Saya tidak menduga, bagaimana Cindy mendadak berada di sini? Dengan pakaian yang serupa seperti tadi pagi dia gunakan. Seksi dan memikat.
"Kamu? Bagaimana dapat di sini?" Saya sebetulnya takut, dan memulai berpikiran yang bukan, tapi coba tenang dan berpikiran, kemungkinan Cindy memang punya niat susul. Dia barusan menghubungiku, kan?
"Ke mana Bimo dan Evan?" Saya mengedarkan pandang, tapi Cindy benar-benar tidak mulai bicara. Dia bungkam seribu bahasa, dengan muka menakutkan, pucat pasi, tapi masih tetap memikat.
Ah, ini situasi yang akurat. Kami, cuman berdua.
Saya melepaskan tas punggung, menjatuhkannya sembarangan, lalu, dekatkan muka, ke muka lainnya, pacarku.
Tidak sabar ingin kulumat bibir itu, lalu, melepaskan semua keinginan yang berkobar-kobar. Tetapi, saat muka kami sangat dekat, dan bibir kami hampir berjumpa, dia mundur. Jalan menjauh. Entahlah akan ke mana, tapi saya mengikuti.

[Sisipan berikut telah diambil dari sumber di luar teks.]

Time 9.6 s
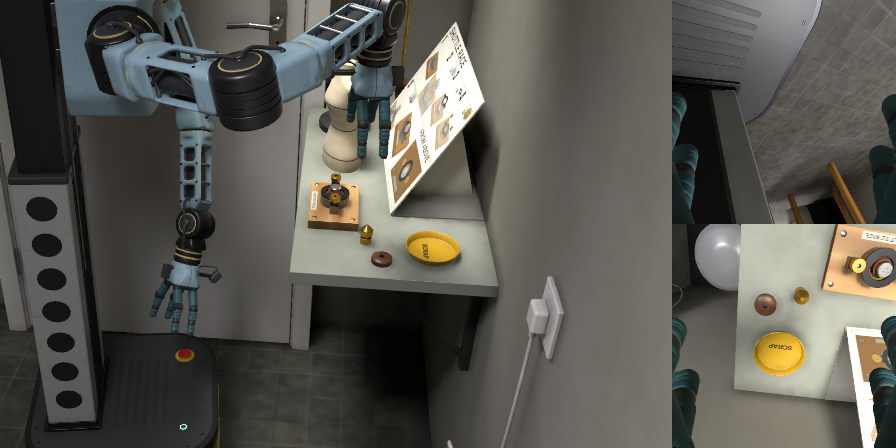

"Ingin ke mana? Eh, ingin di mana?" godaku tidak mendapatkan balasan. Dia terus jalan ke rimba cemara yang lebat, dengan rumput liar di sana-sini. Tiap depa jalannya selalu tinggalkan berbau aneh, tidak seperti wangi parfumnya yang telah hidungku hafal, tapi, seperti berbau anyir, dan amis.
Aneh sekali.
Saya terus memburu, coba raih tangannya dan mencumbu selekasnya, tapi....
"C-Cin-Cindy.... "
Saya baru sadar, saat mataku turun menyelisik ke bawah, dia jalan tanpa bertumpu di atas tanah. Saat itu juga bulu-bulu kuduk berdiri prima. Bergetar dada, lemas semua badan.
Dia bukan Cindy. Bukan. Saya mundur, batal ikuti tapak jejaknya. Tetiba ingat bacaan Fatihah, Ayat Bangku, dan ayat-ayat yang sering ibu lantunkan, tapi, bibirku kelu, otakku lumpuh, daya ingatku kosong. Langkahku berat, tidak pahami harus ke mana. Tidak sadar jika saya cuman berputar di teritori yang masih sama.
"Aarrggh.... " Saya jatuh, terjatuh di semak. Mendekap sekaligus di situ, meredam takut.
Dalam jatuh, air mataku berlinang. Dalam gelap, kusaksikan bayang-bayang putih dengan rambut panjang di situ, di samping sebuah pohon cemara.
Pahaku bergetar luar biasa. Juga bibir ini, yang dirasa sekelu mungkin.
Kudengar ramai suara orang, ingin teriak meminta bantuan, tapi tidak dapat. Apalagi, beberapa suara itu tanpa rupa. Di sana-sini cuman gulita, dan headlamp yang kukenakan telah hilang entahlah di mana.
"Bu... Ibu... Saya takut." Di tengah-tengah otak yang lumpuh, saya menyesal sudah meremehkan ibu.
"Bimo... Ervan.... " Antara air mata yang berderai dan keringat dingin yang bercucuran, saya terpikir ke-2 nya. Oh, saya sudah menyepelekan mereka barusan.
Tidak terhitung rasa sesal itu, sama dengan perasaan takut yang menimpa. Karena, bayang-bayang putih dalam hitam, dengan rambut tergerai panjang yang menakutkan, saya rasa dia merapat.
Ya, dia merapat. Bersamaan degup jantung yang berlomba cepat.